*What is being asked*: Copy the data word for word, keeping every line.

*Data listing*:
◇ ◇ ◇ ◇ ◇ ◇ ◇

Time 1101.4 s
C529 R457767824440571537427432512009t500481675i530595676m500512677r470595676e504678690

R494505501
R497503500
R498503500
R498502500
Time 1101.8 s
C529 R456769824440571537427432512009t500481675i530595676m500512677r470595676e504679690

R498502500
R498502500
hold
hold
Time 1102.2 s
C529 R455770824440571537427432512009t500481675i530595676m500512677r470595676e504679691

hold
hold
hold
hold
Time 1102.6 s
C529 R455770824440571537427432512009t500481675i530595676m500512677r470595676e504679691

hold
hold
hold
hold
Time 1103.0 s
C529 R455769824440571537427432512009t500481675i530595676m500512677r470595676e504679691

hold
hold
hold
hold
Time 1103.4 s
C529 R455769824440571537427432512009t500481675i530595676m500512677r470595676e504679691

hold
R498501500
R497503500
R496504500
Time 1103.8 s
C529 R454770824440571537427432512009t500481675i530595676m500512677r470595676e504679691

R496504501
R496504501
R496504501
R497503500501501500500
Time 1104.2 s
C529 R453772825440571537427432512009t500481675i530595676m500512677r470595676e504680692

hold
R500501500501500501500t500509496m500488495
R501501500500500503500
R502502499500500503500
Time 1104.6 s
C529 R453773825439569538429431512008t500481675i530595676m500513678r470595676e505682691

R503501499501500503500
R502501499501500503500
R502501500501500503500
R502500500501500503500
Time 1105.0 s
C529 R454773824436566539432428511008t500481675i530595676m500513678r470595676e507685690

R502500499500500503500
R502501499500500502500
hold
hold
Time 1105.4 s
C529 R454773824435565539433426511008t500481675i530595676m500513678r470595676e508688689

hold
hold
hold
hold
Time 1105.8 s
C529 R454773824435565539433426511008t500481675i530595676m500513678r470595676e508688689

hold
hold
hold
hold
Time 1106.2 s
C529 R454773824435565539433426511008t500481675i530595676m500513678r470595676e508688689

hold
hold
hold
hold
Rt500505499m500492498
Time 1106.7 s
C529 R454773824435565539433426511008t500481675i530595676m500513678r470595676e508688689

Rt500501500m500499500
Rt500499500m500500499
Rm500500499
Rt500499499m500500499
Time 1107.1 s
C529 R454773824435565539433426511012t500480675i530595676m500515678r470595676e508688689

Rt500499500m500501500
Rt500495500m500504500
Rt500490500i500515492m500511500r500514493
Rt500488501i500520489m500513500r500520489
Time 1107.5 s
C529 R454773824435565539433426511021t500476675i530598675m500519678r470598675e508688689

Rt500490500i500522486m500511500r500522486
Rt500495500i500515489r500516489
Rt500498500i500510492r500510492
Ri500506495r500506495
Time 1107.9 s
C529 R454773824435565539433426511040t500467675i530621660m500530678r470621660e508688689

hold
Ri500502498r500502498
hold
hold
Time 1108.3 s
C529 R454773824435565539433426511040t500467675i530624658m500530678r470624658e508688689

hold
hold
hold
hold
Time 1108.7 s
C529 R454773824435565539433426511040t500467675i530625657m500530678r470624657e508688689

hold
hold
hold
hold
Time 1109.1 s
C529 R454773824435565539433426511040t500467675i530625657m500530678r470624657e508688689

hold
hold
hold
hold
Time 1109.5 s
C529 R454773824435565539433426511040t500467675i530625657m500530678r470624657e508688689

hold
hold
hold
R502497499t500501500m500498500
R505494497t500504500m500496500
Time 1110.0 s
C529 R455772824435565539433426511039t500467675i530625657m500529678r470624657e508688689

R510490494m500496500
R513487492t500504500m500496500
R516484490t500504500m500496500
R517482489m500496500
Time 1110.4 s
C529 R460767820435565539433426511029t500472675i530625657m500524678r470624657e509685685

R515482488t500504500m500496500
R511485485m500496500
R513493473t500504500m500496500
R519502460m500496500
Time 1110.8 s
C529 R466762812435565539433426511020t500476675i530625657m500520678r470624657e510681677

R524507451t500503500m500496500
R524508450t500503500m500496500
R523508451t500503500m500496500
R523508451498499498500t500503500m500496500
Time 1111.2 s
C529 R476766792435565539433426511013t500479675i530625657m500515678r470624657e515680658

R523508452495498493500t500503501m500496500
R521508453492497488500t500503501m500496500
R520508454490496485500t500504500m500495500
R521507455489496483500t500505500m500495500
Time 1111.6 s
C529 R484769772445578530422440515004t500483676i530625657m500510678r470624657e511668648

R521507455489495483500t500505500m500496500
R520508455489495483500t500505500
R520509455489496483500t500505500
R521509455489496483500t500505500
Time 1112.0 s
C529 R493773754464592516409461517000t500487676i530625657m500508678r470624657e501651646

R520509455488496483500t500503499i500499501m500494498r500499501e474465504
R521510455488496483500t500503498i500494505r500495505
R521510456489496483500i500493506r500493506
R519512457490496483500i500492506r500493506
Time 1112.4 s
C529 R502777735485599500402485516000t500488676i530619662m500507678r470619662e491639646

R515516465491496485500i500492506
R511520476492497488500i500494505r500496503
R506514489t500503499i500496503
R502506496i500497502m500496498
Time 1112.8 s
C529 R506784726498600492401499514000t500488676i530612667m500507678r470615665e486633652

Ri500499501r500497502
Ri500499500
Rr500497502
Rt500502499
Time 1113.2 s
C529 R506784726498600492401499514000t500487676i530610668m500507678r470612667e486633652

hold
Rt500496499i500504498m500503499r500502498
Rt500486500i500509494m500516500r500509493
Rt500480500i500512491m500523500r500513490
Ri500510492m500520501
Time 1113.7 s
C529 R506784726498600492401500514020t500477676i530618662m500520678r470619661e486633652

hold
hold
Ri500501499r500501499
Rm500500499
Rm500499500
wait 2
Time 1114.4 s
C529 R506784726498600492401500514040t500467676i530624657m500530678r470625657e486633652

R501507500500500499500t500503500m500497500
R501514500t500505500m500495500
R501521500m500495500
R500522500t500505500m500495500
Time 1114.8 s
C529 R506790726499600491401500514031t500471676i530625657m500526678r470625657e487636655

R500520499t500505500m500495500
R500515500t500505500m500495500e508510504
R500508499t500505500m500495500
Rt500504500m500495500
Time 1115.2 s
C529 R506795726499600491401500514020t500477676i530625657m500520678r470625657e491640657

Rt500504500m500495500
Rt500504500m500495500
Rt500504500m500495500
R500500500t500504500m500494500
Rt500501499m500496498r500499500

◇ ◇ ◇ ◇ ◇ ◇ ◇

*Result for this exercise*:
Time 1101.4 s
C529 R457767824440571537427432512009t500481675i530595676m500512677r470595676e504678690

R494505501
R497503500
R498503500
R498502500
Time 1101.8 s
C529 R456769824440571537427432512009t500481675i530595676m500512677r470595676e504679690

R498502500
R498502500
hold
hold
Time 1102.2 s
C529 R455770824440571537427432512009t500481675i530595676m500512677r470595676e504679691

hold
hold
hold
hold
Time 1102.6 s
C529 R455770824440571537427432512009t500481675i530595676m500512677r470595676e504679691

hold
hold
hold
hold
Time 1103.0 s
C529 R455769824440571537427432512009t500481675i530595676m500512677r470595676e504679691

hold
hold
hold
hold
Time 1103.4 s
C529 R455769824440571537427432512009t500481675i530595676m500512677r470595676e504679691

hold
R498501500
R497503500
R496504500
Time 1103.8 s
C529 R454770824440571537427432512009t500481675i530595676m500512677r470595676e504679691

R496504501
R496504501
R496504501
R497503500501501500500
Time 1104.2 s
C529 R453772825440571537427432512009t500481675i530595676m500512677r470595676e504680692

hold
R500501500501500501500t500509496m500488495
R501501500500500503500
R502502499500500503500
Time 1104.6 s
C529 R453773825439569538429431512008t500481675i530595676m500513678r470595676e505682691

R503501499501500503500
R502501499501500503500
R502501500501500503500
R502500500501500503500
Time 1105.0 s
C529 R454773824436566539432428511008t500481675i530595676m500513678r470595676e507685690

R502500499500500503500
R502501499500500502500
hold
hold
Time 1105.4 s
C529 R454773824435565539433426511008t500481675i530595676m500513678r470595676e508688689

hold
hold
hold
hold
Time 1105.8 s
C529 R454773824435565539433426511008t500481675i530595676m500513678r470595676e508688689

hold
hold
hold
hold
Time 1106.2 s
C529 R454773824435565539433426511008t500481675i530595676m500513678r470595676e508688689

hold
hold
hold
hold
Rt500505499m500492498
Time 1106.7 s
C529 R454773824435565539433426511008t500481675i530595676m500513678r470595676e508688689

Rt500501500m500499500
Rt500499500m500500499
Rm500500499
Rt500499499m500500499
Time 1107.1 s
C529 R454773824435565539433426511012t500480675i530595676m500515678r470595676e508688689

Rt500499500m500501500
Rt500495500m500504500
Rt500490500i500515492m500511500r500514493
Rt500488501i500520489m500513500r500520489
Time 1107.5 s
C529 R454773824435565539433426511021t500476675i530598675m500519678r470598675e508688689

Rt500490500i500522486m500511500r500522486
Rt500495500i500515489r500516489
Rt500498500i500510492r500510492
Ri500506495r500506495
Time 1107.9 s
C529 R454773824435565539433426511040t500467675i530621660m500530678r470621660e508688689

hold
Ri500502498r500502498
hold
hold
Time 1108.3 s
C529 R454773824435565539433426511040t500467675i530624658m500530678r470624658e508688689

hold
hold
hold
hold
Time 1108.7 s
C529 R454773824435565539433426511040t500467675i530625657m500530678r470624657e508688689

hold
hold
hold
hold
Time 1109.1 s
C529 R454773824435565539433426511040t500467675i530625657m500530678r470624657e508688689

hold
hold
hold
hold
Time 1109.5 s
C529 R454773824435565539433426511040t500467675i530625657m500530678r470624657e508688689

hold
hold
hold
R502497499t500501500m500498500
R505494497t500504500m500496500
Time 1110.0 s
C529 R455772824435565539433426511039t500467675i530625657m500529678r470624657e508688689

R510490494m500496500
R513487492t500504500m500496500
R516484490t500504500m500496500
R517482489m500496500
Time 1110.4 s
C529 R460767820435565539433426511029t500472675i530625657m500524678r470624657e509685685

R515482488t500504500m500496500
R511485485m500496500
R513493473t500504500m500496500
R519502460m500496500
Time 1110.8 s
C529 R466762812435565539433426511020t500476675i530625657m500520678r470624657e510681677

R524507451t500503500m500496500
R524508450t500503500m500496500
R523508451t500503500m500496500
R523508451498499498500t500503500m500496500
Time 1111.2 s
C529 R476766792435565539433426511013t500479675i530625657m500515678r470624657e515680658

R523508452495498493500t500503501m500496500
R521508453492497488500t500503501m500496500
R520508454490496485500t500504500m500495500
R521507455489496483500t500505500m500495500
Time 1111.6 s
C529 R484769772445578530422440515004t500483676i530625657m500510678r470624657e511668648

R521507455489495483500t500505500m500496500
R520508455489495483500t500505500
R520509455489496483500t500505500
R521509455489496483500t500505500
Time 1112.0 s
C529 R493773754464592516409461517000t500487676i530625657m500508678r470624657e501651646

R520509455488496483500t500503499i500499501m500494498r500499501e474465504
R521510455488496483500t500503498i500494505r500495505
R521510456489496483500i500493506r500493506
R519512457490496483500i500492506r500493506
Time 1112.4 s
C529 R502777735485599500402485516000t500488676i530619662m500507678r470619662e491639646

R515516465491496485500i500492506
R511520476492497488500i500494505r500496503
R506514489t500503499i500496503
R502506496i500497502m500496498
Time 1112.8 s
C529 R506784726498600492401499514000t500488676i530612667m500507678r470615665e486633652

Ri500499501r500497502
Ri500499500
Rr500497502
Rt500502499
Time 1113.2 s
C529 R506784726498600492401499514000t500487676i530610668m500507678r470612667e486633652

hold
Rt500496499i500504498m500503499r500502498
Rt500486500i500509494m500516500r500509493
Rt500480500i500512491m500523500r500513490
Ri500510492m500520501
Time 1113.7 s
C529 R506784726498600492401500514020t500477676i530618662m500520678r470619661e486633652

hold
hold
Ri500501499r500501499
Rm500500499
Rm500499500
wait 2
Time 1114.4 s
C529 R506784726498600492401500514040t500467676i530624657m500530678r470625657e486633652

R501507500500500499500t500503500m500497500
R501514500t500505500m500495500
R501521500m500495500
R500522500t500505500m500495500
Time 1114.8 s
C529 R506790726499600491401500514031t500471676i530625657m500526678r470625657e487636655

R500520499t500505500m500495500
R500515500t500505500m500495500e508510504
R500508499t500505500m500495500
Rt500504500m500495500
Time 1115.2 s
C529 R506795726499600491401500514020t500477676i530625657m500520678r470625657e491640657

Rt500504500m500495500
Rt500504500m500495500
Rt500504500m500495500
R500500500t500504500m500494500
Rt500501499m500496498r500499500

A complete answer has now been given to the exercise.